El fandom de Meloni me resulta curioso. Hay quienes alaban sus políticas, su firmeza ante las amenazas exteriores, su postura ante la inmigración -la invasión, el gran reemplazo-; hay quienes olvidan de dónde viene y le perdonan pertenecer a las grandes ligas del fascismo mundial; hay incluso quienes la admiran por su clase y su elegancia y la han convertido en el modelo de la mujer moderna a seguir. Y es que en el grupo cada vez más numeroso de fascistas y crápulas mundiales hay de todo: personajes carismáticos, burgueses desacomplejados, millonarios sin escrúpulos, tipejos ridículos y malvados de película.

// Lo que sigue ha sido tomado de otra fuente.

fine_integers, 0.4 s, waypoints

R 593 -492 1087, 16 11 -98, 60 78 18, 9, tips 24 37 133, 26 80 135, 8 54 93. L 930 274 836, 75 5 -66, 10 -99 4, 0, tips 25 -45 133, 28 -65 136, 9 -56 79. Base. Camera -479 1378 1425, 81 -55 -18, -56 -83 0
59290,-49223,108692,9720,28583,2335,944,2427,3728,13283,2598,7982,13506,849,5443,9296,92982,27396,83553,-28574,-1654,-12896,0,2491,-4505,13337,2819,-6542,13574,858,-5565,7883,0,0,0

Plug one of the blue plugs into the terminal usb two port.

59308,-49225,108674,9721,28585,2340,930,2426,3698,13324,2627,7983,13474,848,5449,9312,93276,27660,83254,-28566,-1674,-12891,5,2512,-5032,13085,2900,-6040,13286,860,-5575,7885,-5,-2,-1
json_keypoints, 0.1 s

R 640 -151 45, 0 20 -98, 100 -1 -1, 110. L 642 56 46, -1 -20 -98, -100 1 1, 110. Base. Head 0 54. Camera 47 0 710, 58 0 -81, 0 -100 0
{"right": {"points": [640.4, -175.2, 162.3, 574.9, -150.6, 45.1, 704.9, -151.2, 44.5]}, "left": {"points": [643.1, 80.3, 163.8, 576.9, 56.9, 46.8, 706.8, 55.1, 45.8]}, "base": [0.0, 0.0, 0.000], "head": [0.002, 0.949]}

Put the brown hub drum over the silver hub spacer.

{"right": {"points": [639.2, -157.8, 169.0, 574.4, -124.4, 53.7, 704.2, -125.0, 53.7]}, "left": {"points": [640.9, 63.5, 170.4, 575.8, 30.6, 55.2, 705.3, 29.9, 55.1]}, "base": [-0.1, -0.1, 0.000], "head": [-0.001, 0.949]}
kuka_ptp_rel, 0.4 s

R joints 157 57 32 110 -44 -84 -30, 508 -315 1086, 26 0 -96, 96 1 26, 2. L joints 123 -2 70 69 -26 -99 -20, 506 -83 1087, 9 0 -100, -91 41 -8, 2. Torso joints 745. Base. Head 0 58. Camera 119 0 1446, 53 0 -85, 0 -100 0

Para los políticos como Meloni, la inmigración es una amenaza a la seguridad y a la economía. Aquí hay, entre otras muchísimas cosas -agenda política, demagogia, ignorancia, superioridad moral, racismo, clasismo, etc.-, una preocupante falta de memoria y un evidente intento de reescribir la historia a conveniencia. Millones de italianos llegaron a Estados Unidos en los siglos XIX y XX; miles y miles emigraron a países como Argentina o Venezuela durante el siglo pasado huyendo de las guerras y de la miseria. Una vez, un gallego desmemoriado y egocentrista, migrante también, me dijo que “la diferencia entre ellos -marroquís, africanos, latinoamericanos- y nosotros, es que nosotros íbamos a trabajar”. Esta es un percepción completamente distorsionada de la realidad, y la grieta por la que se cuelan los discursos de odio que acaban en votos a los partidos de ultraderecha.
Perdemos la cabeza, la memoria, la dignidad, el respeto, la empatía en aras del progreso (primero nosotros, después, nosotros) y la (sensación de) seguridad. La buscaremos cuando tengamos que hacer la maleta y volver a emigrar.
Fernando Prado.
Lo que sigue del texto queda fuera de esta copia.